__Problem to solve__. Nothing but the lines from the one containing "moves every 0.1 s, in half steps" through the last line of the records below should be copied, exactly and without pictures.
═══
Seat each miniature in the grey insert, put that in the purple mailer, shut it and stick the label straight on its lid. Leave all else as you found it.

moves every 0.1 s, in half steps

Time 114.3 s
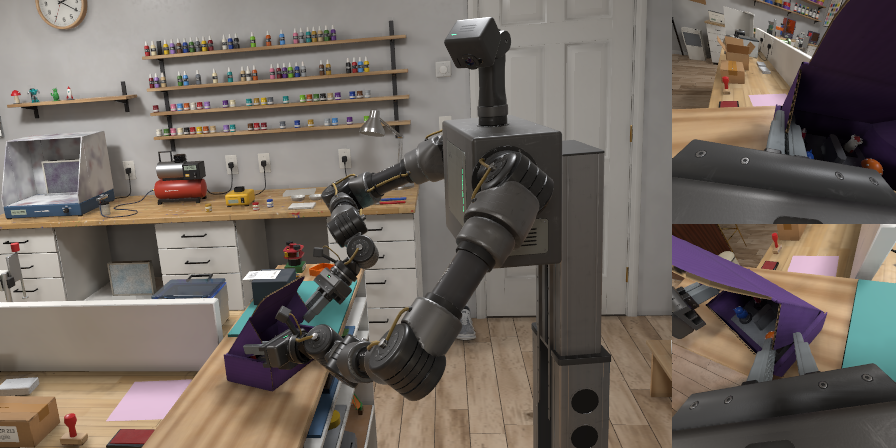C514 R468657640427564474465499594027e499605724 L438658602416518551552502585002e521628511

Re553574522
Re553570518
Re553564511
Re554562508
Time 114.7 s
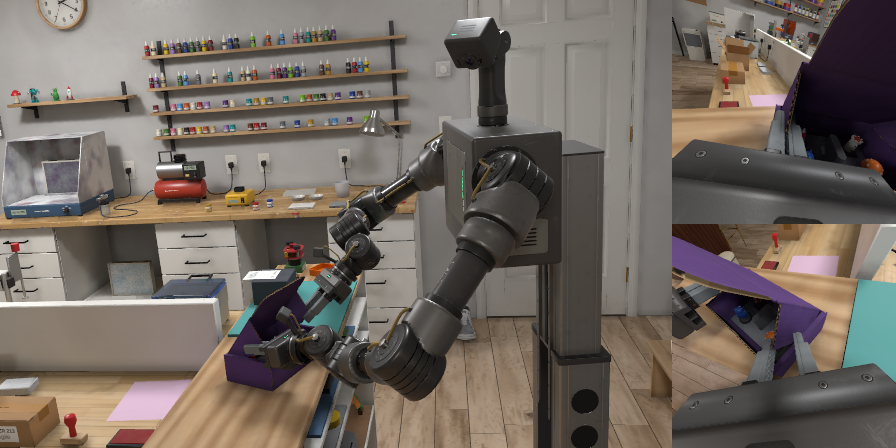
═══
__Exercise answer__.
moves every 0.1 s, in half steps

Time 114.3 s
C514 R468657640427564474465499594027e499605724 L438658602416518551552502585002e521628511

Re553574522
Re553570518
Re553564511
Re554562508
Time 114.7 s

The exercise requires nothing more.